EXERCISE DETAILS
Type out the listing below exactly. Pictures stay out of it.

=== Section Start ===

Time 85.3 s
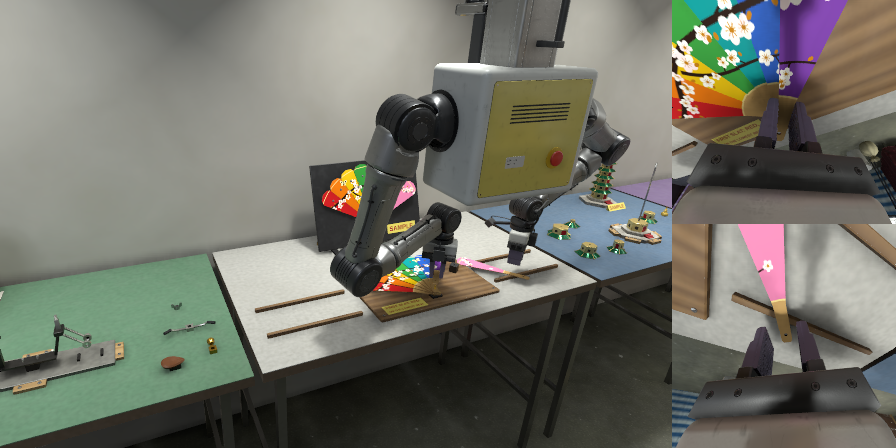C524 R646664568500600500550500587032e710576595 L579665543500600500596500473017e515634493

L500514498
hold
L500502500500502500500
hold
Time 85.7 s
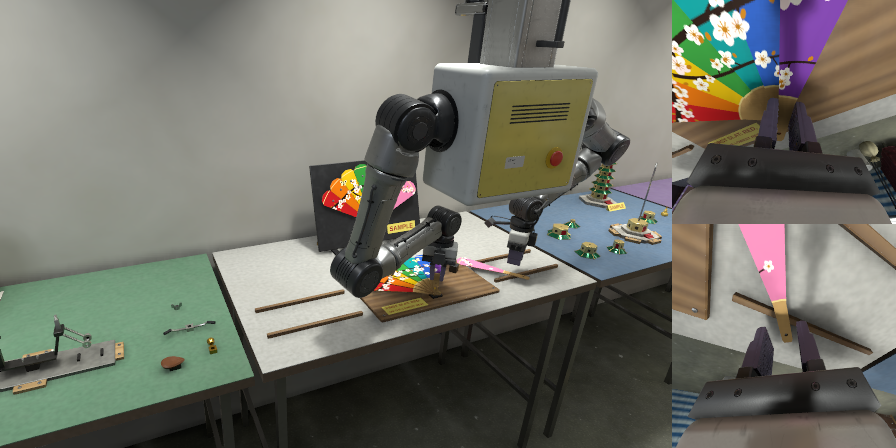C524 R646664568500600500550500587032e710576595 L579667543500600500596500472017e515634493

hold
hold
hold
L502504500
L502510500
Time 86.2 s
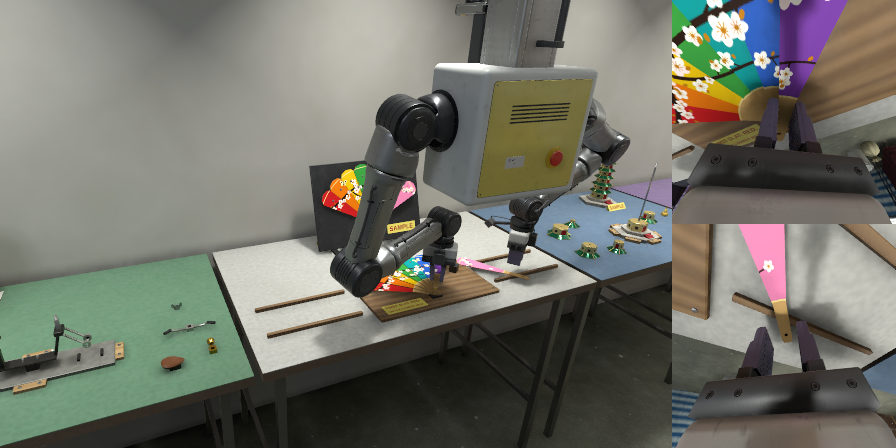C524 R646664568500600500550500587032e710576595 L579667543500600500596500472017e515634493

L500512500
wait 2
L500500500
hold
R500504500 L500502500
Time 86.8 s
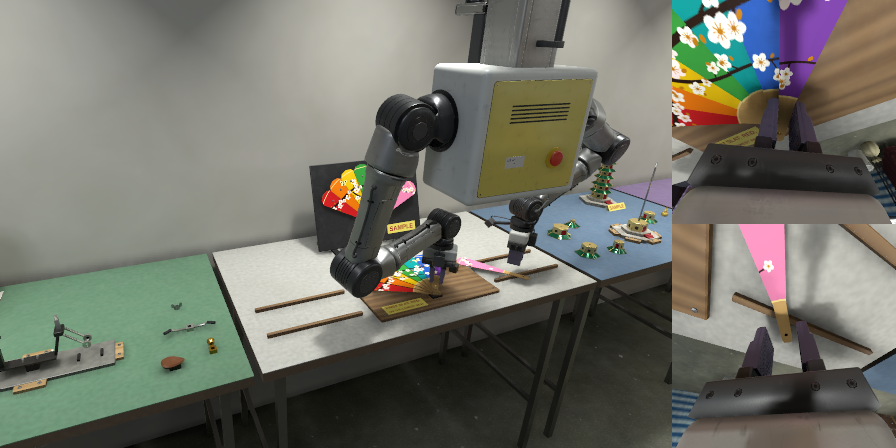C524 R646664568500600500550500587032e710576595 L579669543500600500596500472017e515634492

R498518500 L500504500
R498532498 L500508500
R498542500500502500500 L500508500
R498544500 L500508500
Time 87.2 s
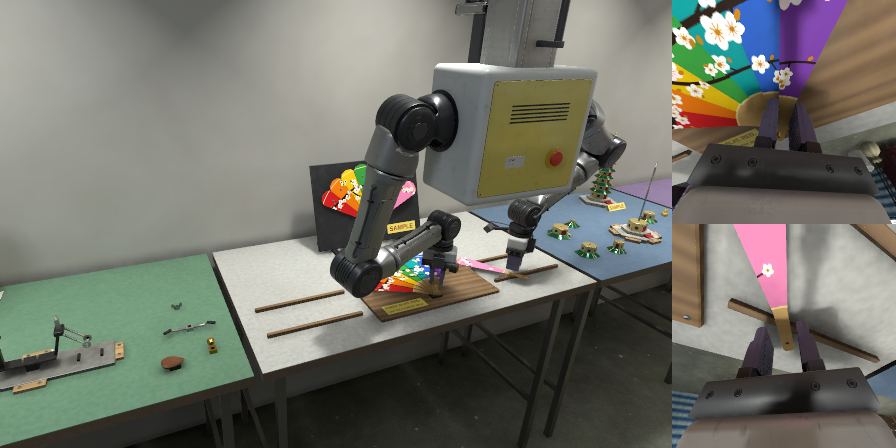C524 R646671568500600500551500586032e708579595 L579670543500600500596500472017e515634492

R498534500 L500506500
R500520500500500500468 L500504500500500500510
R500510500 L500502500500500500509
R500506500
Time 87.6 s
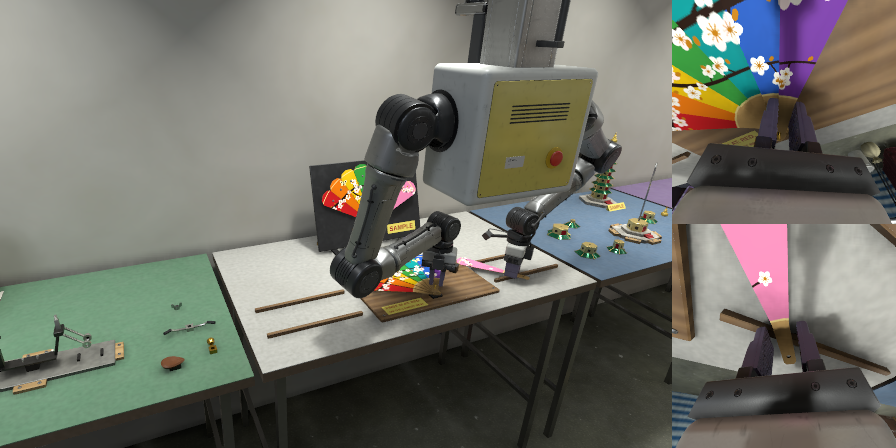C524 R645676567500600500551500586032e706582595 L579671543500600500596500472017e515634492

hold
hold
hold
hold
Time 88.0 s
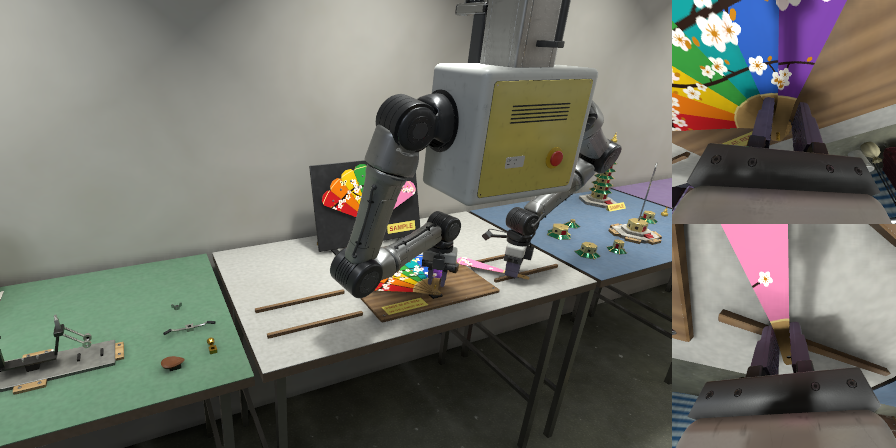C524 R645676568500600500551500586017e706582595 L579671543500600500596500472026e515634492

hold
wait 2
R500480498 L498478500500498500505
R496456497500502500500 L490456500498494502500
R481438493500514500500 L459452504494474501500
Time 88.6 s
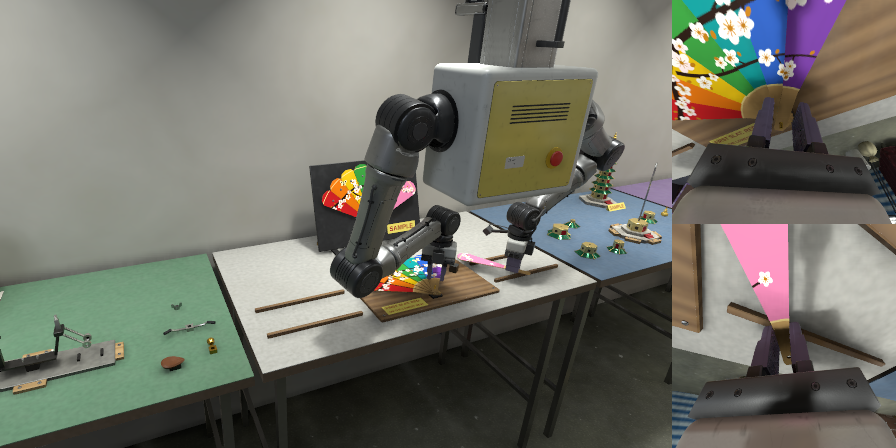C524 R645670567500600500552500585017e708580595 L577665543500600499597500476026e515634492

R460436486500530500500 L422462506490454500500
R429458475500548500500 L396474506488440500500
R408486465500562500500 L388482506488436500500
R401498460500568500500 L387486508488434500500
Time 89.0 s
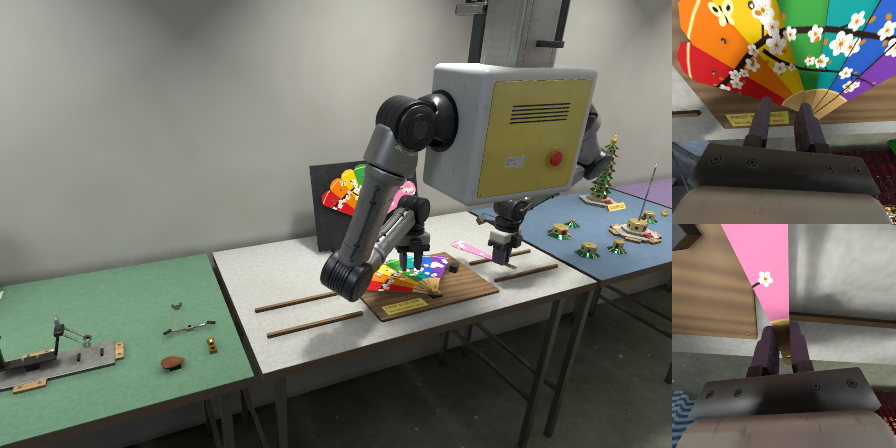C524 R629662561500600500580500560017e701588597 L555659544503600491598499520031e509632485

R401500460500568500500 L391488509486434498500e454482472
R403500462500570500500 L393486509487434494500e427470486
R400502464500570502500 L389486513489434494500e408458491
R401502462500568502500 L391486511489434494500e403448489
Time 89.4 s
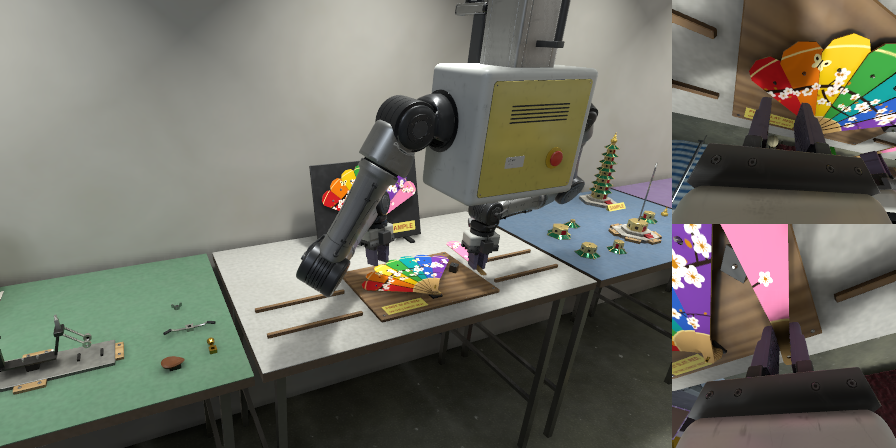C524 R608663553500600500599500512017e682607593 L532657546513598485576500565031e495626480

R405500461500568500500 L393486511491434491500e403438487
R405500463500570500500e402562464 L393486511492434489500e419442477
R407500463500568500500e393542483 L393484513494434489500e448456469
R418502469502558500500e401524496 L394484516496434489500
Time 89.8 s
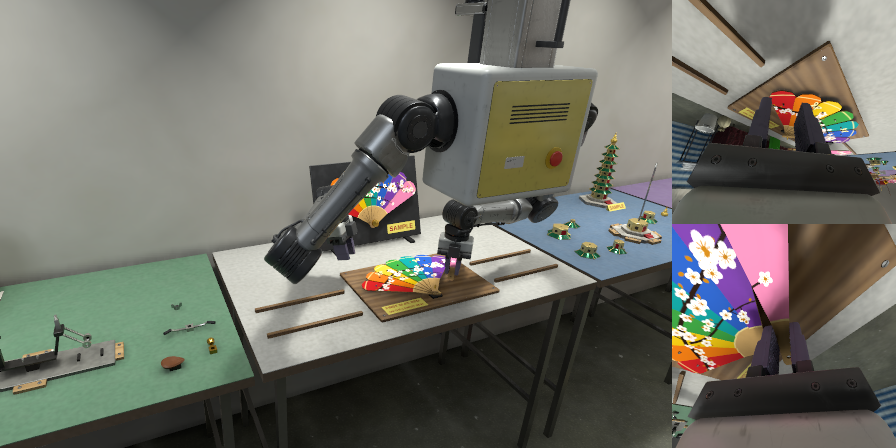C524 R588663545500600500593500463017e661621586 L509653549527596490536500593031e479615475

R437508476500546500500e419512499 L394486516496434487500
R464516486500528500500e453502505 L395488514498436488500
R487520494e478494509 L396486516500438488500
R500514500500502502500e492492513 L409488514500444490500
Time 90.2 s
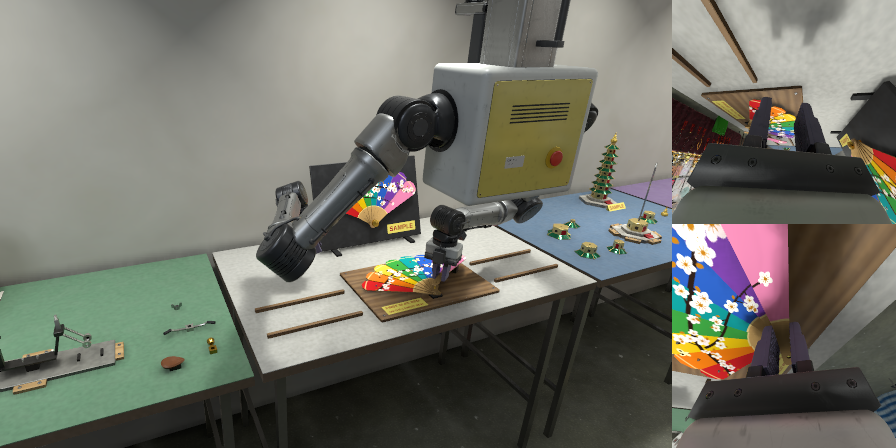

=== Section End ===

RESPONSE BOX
Time 85.3 s
C524 R646664568500600500550500587032e710576595 L579665543500600500596500473017e515634493

L500514498
hold
L500502500500502500500
hold
Time 85.7 s
C524 R646664568500600500550500587032e710576595 L579667543500600500596500472017e515634493

hold
hold
hold
L502504500
L502510500
Time 86.2 s
C524 R646664568500600500550500587032e710576595 L579667543500600500596500472017e515634493

L500512500
wait 2
L500500500
hold
R500504500 L500502500
Time 86.8 s
C524 R646664568500600500550500587032e710576595 L579669543500600500596500472017e515634492

R498518500 L500504500
R498532498 L500508500
R498542500500502500500 L500508500
R498544500 L500508500
Time 87.2 s
C524 R646671568500600500551500586032e708579595 L579670543500600500596500472017e515634492

R498534500 L500506500
R500520500500500500468 L500504500500500500510
R500510500 L500502500500500500509
R500506500
Time 87.6 s
C524 R645676567500600500551500586032e706582595 L579671543500600500596500472017e515634492

hold
hold
hold
hold
Time 88.0 s
C524 R645676568500600500551500586017e706582595 L579671543500600500596500472026e515634492

hold
wait 2
R500480498 L498478500500498500505
R496456497500502500500 L490456500498494502500
R481438493500514500500 L459452504494474501500
Time 88.6 s
C524 R645670567500600500552500585017e708580595 L577665543500600499597500476026e515634492

R460436486500530500500 L422462506490454500500
R429458475500548500500 L396474506488440500500
R408486465500562500500 L388482506488436500500
R401498460500568500500 L387486508488434500500
Time 89.0 s
C524 R629662561500600500580500560017e701588597 L555659544503600491598499520031e509632485

R401500460500568500500 L391488509486434498500e454482472
R403500462500570500500 L393486509487434494500e427470486
R400502464500570502500 L389486513489434494500e408458491
R401502462500568502500 L391486511489434494500e403448489
Time 89.4 s
C524 R608663553500600500599500512017e682607593 L532657546513598485576500565031e495626480

R405500461500568500500 L393486511491434491500e403438487
R405500463500570500500e402562464 L393486511492434489500e419442477
R407500463500568500500e393542483 L393484513494434489500e448456469
R418502469502558500500e401524496 L394484516496434489500
Time 89.8 s
C524 R588663545500600500593500463017e661621586 L509653549527596490536500593031e479615475

R437508476500546500500e419512499 L394486516496434487500
R464516486500528500500e453502505 L395488514498436488500
R487520494e478494509 L396486516500438488500
R500514500500502502500e492492513 L409488514500444490500
Time 90.2 s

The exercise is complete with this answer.